Given a single namespace restriction, the choices are: 1) SGN converts (possible? how long would it take?) 2) remove SGN (easy, lose some annotations) 3) filter goa (original state, loose a lot of IEA and some others)
Yes, just to flesh out the options, in the order of my preference:
SGN stays the "authoritative source". Like all the other authoritative sources, they convert both IEAs and IBAs (currently both using UniProt namespace) to SGN IDs and put them in their submitted GAF.

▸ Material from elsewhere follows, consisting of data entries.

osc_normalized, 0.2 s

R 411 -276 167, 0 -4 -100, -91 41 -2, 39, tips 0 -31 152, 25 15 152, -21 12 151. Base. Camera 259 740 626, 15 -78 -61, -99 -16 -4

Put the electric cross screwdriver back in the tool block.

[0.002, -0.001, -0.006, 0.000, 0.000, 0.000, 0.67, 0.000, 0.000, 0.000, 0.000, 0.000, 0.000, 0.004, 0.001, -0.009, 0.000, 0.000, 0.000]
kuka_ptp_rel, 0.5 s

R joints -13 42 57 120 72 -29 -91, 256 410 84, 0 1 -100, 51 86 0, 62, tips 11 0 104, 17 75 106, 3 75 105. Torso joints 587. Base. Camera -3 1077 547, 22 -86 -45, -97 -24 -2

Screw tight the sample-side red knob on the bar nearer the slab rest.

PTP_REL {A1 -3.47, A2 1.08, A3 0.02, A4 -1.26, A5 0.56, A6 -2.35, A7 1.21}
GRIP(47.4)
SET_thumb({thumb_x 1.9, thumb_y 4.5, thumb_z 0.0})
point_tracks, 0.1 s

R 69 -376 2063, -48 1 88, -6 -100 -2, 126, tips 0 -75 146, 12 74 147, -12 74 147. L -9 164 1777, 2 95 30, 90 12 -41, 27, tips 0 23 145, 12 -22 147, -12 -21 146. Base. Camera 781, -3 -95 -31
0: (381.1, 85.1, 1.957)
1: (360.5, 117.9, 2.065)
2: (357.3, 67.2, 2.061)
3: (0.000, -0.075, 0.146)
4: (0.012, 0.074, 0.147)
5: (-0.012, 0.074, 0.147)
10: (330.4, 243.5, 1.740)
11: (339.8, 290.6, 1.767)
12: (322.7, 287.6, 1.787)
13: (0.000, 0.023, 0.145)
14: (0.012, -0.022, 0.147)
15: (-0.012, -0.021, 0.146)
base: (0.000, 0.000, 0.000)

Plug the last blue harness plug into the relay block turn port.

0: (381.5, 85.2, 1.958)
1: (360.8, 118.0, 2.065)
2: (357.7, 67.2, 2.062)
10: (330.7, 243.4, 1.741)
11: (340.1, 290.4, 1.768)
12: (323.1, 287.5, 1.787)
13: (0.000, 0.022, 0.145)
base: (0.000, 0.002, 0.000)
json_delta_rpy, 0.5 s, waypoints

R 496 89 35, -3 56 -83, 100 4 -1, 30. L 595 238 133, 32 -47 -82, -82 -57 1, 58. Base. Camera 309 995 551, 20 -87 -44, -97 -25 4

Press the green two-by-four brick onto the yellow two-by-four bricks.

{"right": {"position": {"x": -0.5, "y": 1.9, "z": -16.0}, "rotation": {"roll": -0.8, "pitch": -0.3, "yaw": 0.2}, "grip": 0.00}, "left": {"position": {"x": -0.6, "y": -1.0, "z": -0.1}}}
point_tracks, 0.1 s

SGN changes status to contributor, and they convert their identifiers to UniProt, so the pipeline can merge them into the total GAF file (along with IEAs from UniProt and IBAs from PAINT) for tomato.

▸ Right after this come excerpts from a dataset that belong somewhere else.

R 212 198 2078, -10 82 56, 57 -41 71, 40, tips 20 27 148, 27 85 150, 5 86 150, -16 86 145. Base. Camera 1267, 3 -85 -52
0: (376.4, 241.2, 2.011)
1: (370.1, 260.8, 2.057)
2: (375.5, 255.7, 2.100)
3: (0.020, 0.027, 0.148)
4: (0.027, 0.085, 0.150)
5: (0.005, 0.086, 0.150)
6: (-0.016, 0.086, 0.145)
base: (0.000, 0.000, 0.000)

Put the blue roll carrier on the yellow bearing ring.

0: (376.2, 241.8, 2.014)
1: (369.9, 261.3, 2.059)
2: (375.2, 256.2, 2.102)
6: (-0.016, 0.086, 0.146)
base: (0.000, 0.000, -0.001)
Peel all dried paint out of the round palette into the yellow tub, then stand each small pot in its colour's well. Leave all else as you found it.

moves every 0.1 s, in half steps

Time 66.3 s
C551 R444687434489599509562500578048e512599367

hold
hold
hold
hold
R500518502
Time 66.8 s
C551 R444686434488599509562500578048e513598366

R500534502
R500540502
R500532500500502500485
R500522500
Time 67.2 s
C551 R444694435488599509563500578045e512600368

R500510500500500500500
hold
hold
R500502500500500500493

SGN retains status as authoritative source, but would not do what the other authoritative sources are doing. They would keep SGN identifiers, and eventually GO Central would map the IEAs and IBAs to SGN identifiers and merge into the total GAF file. This workflow is on our roadmap, but not implemented, so in the short term this would mean we're at the original state.
Seth's option #2 above might not be a good one, as we don't want to drop experimental annotations.
@thomaspd @kltm Thinking a bit more about handling IBAs. If SGN were to take it upon themselves to convert everything including IEAs to SGN namespace (Paul's #1), wouldn't the IBAs be stripped from the SGN file in accordance with gorule-26? The onus would then be on PAINT to output SGN IDs in the paint_sgn.gaf
? And if SGN namespace is the winner then, regardless of who performs the initial conversion to SGN, the PAINT/Panther update pipeline would have to map SGN IDs back into the Panther long ID in order to cycle any tomato back through PAINT/Panther.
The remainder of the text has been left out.